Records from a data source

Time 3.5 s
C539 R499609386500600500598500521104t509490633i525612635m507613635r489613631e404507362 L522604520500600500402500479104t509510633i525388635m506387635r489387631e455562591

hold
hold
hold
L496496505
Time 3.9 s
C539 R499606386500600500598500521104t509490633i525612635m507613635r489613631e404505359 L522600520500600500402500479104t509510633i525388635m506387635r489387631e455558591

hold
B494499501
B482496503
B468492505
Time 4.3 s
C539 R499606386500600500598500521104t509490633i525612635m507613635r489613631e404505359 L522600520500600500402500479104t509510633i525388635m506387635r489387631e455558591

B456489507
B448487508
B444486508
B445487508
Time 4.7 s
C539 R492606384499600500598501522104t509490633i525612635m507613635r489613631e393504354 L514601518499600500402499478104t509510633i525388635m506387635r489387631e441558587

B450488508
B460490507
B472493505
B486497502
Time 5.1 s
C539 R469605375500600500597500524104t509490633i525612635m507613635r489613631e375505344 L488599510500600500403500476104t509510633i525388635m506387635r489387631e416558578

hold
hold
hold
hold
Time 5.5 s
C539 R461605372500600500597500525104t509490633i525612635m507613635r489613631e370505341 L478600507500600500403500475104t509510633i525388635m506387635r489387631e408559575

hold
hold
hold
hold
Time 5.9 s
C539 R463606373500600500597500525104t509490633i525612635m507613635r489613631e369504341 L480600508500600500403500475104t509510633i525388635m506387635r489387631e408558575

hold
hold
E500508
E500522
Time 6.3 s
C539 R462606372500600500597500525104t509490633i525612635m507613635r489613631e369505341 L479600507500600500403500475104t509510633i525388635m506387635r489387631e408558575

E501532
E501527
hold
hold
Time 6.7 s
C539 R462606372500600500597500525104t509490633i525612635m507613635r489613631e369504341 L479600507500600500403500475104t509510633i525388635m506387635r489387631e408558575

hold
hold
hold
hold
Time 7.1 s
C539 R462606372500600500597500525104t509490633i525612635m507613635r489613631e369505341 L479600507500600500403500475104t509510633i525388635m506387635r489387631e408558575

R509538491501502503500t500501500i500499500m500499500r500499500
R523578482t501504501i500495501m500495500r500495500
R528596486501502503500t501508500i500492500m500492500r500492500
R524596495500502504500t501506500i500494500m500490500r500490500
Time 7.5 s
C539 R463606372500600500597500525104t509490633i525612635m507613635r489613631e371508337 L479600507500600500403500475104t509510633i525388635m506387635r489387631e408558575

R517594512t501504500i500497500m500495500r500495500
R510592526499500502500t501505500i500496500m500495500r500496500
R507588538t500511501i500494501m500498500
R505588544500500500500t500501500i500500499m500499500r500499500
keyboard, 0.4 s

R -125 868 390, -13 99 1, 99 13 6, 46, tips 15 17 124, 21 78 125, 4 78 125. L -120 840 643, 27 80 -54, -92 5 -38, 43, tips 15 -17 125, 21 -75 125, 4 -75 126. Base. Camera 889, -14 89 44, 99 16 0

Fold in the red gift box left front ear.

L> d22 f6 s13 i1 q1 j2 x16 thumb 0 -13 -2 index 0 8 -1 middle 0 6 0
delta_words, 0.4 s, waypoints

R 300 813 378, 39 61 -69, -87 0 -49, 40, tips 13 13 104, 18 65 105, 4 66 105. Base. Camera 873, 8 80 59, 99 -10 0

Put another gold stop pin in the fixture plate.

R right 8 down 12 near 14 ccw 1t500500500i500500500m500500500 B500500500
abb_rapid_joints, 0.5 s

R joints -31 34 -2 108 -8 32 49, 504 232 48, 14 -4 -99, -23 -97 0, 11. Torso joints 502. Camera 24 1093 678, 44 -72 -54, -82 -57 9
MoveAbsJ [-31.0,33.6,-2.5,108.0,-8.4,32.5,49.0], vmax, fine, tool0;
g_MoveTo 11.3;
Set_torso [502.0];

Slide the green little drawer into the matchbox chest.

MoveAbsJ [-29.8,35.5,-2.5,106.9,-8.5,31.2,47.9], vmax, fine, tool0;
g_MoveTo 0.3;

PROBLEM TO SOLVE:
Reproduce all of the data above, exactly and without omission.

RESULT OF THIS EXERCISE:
Time 3.5 s
C539 R499609386500600500598500521104t509490633i525612635m507613635r489613631e404507362 L522604520500600500402500479104t509510633i525388635m506387635r489387631e455562591

hold
hold
hold
L496496505
Time 3.9 s
C539 R499606386500600500598500521104t509490633i525612635m507613635r489613631e404505359 L522600520500600500402500479104t509510633i525388635m506387635r489387631e455558591

hold
B494499501
B482496503
B468492505
Time 4.3 s
C539 R499606386500600500598500521104t509490633i525612635m507613635r489613631e404505359 L522600520500600500402500479104t509510633i525388635m506387635r489387631e455558591

B456489507
B448487508
B444486508
B445487508
Time 4.7 s
C539 R492606384499600500598501522104t509490633i525612635m507613635r489613631e393504354 L514601518499600500402499478104t509510633i525388635m506387635r489387631e441558587

B450488508
B460490507
B472493505
B486497502
Time 5.1 s
C539 R469605375500600500597500524104t509490633i525612635m507613635r489613631e375505344 L488599510500600500403500476104t509510633i525388635m506387635r489387631e416558578

hold
hold
hold
hold
Time 5.5 s
C539 R461605372500600500597500525104t509490633i525612635m507613635r489613631e370505341 L478600507500600500403500475104t509510633i525388635m506387635r489387631e408559575

hold
hold
hold
hold
Time 5.9 s
C539 R463606373500600500597500525104t509490633i525612635m507613635r489613631e369504341 L480600508500600500403500475104t509510633i525388635m506387635r489387631e408558575

hold
hold
E500508
E500522
Time 6.3 s
C539 R462606372500600500597500525104t509490633i525612635m507613635r489613631e369505341 L479600507500600500403500475104t509510633i525388635m506387635r489387631e408558575

E501532
E501527
hold
hold
Time 6.7 s
C539 R462606372500600500597500525104t509490633i525612635m507613635r489613631e369504341 L479600507500600500403500475104t509510633i525388635m506387635r489387631e408558575

hold
hold
hold
hold
Time 7.1 s
C539 R462606372500600500597500525104t509490633i525612635m507613635r489613631e369505341 L479600507500600500403500475104t509510633i525388635m506387635r489387631e408558575

R509538491501502503500t500501500i500499500m500499500r500499500
R523578482t501504501i500495501m500495500r500495500
R528596486501502503500t501508500i500492500m500492500r500492500
R524596495500502504500t501506500i500494500m500490500r500490500
Time 7.5 s
C539 R463606372500600500597500525104t509490633i525612635m507613635r489613631e371508337 L479600507500600500403500475104t509510633i525388635m506387635r489387631e408558575

R517594512t501504500i500497500m500495500r500495500
R510592526499500502500t501505500i500496500m500495500r500496500
R507588538t500511501i500494501m500498500
R505588544500500500500t500501500i500500499m500499500r500499500
keyboard, 0.4 s

R -125 868 390, -13 99 1, 99 13 6, 46, tips 15 17 124, 21 78 125, 4 78 125. L -120 840 643, 27 80 -54, -92 5 -38, 43, tips 15 -17 125, 21 -75 125, 4 -75 126. Base. Camera 889, -14 89 44, 99 16 0

Fold in the red gift box left front ear.

L> d22 f6 s13 i1 q1 j2 x16 thumb 0 -13 -2 index 0 8 -1 middle 0 6 0
delta_words, 0.4 s, waypoints

R 300 813 378, 39 61 -69, -87 0 -49, 40, tips 13 13 104, 18 65 105, 4 66 105. Base. Camera 873, 8 80 59, 99 -10 0

Put another gold stop pin in the fixture plate.

R right 8 down 12 near 14 ccw 1t500500500i500500500m500500500 B500500500
abb_rapid_joints, 0.5 s

R joints -31 34 -2 108 -8 32 49, 504 232 48, 14 -4 -99, -23 -97 0, 11. Torso joints 502. Camera 24 1093 678, 44 -72 -54, -82 -57 9
MoveAbsJ [-31.0,33.6,-2.5,108.0,-8.4,32.5,49.0], vmax, fine, tool0;
g_MoveTo 11.3;
Set_torso [502.0];

Slide the green little drawer into the matchbox chest.

MoveAbsJ [-29.8,35.5,-2.5,106.9,-8.5,31.2,47.9], vmax, fine, tool0;
g_MoveTo 0.3;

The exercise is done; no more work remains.